RUMAHKARYABERSAMA.COM SANGATTA – Sebanyak 62 Kepala Desa (Kades) terpilih dan 1 Pergantian Antara Waktu (PAW) di Kabupaten Kutai Timur resmi dilantik oleh Bupati Kutim H Ardiansyah Sulaiman di Ruang Akasia Gedung Serbaguna Bukit Pelangi Sangatta, Senin (29/11/2021).

Untuk di Kabupaten Kutai Timur, pelaksanaan Pilkades Serentak tahun 2021 yang dilaksanakan tanggal 18 Oktober lalu sebanyak 62 Desa yang tersebar di 16 Kecamatan se Kabupaten Kutim. Pilkades serentak dilaksanakan di 250 Tempat Pemungutan Suara (TPS) dengan total 105.761 jumlah pemilih.

Tampak hadir dalam pelantikan Kades terpilih tahun 2021, Wakil Bupati Kutim, H Kasmidi Bulang, Asisten Pemerintahan dan Kesejahteraan Rakyat, Suko Buono; Wakil Ketua DPRD Kutim, Asti Mazar, Forum Koordinasi Pimpinan Daerah (FKPD) Kutim, para Kepala SKPD, Camat dan Kepala Bagian di lingkup Pemkab Kutim.

“Pada kesempatan baik ini saya ucapkan selamat kepada Kepala Desa Masa Jabatan 2021-2027 dan Kepala Desa Antar Waktu tahun 2021, yang telah dilantik dan diambil sumpah janjinya pada hari ini. Saudara-saudari yang dilantik hari ini merupakan orang pilihan secara langsung oleh masyarakat desa,” ucap Bupati Kutim, Ardiansyah Sulaiman usai melantik kepala desa terpilih 2021.

Kades terpilih yang telah dilantik akan mengemban amanah dengan masa jabatan 6 tahun. Untuk itu Ardiansyah, meminta kepada para Kades harus memahami peran dan tugas sebagai orang pilihan dan yang mendapatkan amanah tersebut.

Tugas utama Kades yaitu menyelenggarakan pemerintahan desa, pembangunan, pembinaan kemasyarakatan desa dan pemberdayaan masyarakat desa.

“Mengingat kedudukan, kewenangan dan keuangan yang semakin kuat, penyelenggaran pemerintahan desa diharapkan lebih akuntabel yang didukung dengan sistem pengawasan dan keseimbangan antara pemerintah desa dan lembaga di desa khususnya Badan Permusyawaratan Desa (BPD),” harap orang nomor satu di Pemkab Kutim tersebut.
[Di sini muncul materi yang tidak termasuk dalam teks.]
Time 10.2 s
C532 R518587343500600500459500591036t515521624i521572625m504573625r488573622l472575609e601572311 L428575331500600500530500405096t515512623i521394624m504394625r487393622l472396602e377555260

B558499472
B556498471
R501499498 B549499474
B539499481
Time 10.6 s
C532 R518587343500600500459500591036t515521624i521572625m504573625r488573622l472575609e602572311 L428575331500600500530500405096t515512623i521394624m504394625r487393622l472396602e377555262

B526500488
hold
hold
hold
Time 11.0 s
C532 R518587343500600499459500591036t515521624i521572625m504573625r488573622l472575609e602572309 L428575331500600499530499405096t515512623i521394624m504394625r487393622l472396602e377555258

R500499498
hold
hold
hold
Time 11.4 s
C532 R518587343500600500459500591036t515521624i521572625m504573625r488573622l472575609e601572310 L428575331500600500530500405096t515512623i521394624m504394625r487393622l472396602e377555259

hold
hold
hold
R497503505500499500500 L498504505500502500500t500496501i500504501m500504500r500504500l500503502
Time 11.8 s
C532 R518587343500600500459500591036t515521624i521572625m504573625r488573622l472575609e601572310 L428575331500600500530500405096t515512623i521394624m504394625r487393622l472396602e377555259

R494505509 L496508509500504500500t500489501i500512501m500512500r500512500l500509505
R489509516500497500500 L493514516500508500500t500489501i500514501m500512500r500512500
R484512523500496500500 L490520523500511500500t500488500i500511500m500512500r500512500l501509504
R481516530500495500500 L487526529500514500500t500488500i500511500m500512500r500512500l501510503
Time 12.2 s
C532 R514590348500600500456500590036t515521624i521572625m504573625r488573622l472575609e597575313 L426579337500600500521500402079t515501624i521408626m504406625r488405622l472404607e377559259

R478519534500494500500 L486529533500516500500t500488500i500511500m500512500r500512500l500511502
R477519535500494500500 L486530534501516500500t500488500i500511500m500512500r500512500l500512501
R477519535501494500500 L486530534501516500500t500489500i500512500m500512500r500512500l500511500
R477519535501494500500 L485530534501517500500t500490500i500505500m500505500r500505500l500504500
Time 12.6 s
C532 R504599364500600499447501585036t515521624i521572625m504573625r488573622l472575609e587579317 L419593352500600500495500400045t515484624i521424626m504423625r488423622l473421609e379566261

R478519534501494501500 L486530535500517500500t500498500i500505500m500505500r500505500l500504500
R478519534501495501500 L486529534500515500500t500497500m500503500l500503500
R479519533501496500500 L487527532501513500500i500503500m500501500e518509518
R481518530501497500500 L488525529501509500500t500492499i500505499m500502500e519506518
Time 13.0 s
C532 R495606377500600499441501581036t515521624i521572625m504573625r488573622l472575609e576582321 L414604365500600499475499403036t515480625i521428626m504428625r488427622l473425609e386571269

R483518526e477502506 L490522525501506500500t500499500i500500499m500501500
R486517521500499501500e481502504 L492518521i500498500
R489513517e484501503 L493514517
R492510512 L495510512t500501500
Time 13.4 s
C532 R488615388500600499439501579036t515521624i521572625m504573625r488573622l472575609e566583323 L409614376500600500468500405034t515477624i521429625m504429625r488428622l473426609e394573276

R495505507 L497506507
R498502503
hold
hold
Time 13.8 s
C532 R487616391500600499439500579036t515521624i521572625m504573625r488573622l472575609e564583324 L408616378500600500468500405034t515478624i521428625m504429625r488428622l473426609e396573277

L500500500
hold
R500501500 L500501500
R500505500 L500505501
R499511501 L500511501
Penyelenggaraan pemerintahan desa seyogyanya menumbuhkembangkan partisipasi dan peran serta masyarakat, karena partisipasi merupakan penghubung antara masyarakat dengan pemerintah. Makna partisipasi adalah keikutsertaan masyarakat dalam proses perencanaan, pelaksanaan, hingga evaluasi program pembangunan.

“Hal ini akan mendorong tumbuhnya iklim demokratisasi di kalangan masyarakat, yang pada gilirannya proses ini akan mendongkrak kesejahteraan dan keadilan bagi masyarakat desa,” tegasnya.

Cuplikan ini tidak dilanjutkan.